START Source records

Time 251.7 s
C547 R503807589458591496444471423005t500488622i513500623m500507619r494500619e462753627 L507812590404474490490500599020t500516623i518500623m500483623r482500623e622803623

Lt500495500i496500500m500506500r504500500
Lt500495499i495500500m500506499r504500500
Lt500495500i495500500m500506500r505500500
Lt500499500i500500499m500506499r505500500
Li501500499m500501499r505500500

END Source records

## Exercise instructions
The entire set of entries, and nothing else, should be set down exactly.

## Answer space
Time 251.7 s
C547 R503807589458591496444471423005t500488622i513500623m500507619r494500619e462753627 L507812590404474490490500599020t500516623i518500623m500483623r482500623e622803623

Lt500495500i496500500m500506500r504500500
Lt500495499i495500500m500506499r504500500
Lt500495500i495500500m500506500r505500500
Lt500499500i500500499m500506499r505500500
Li501500499m500501499r505500500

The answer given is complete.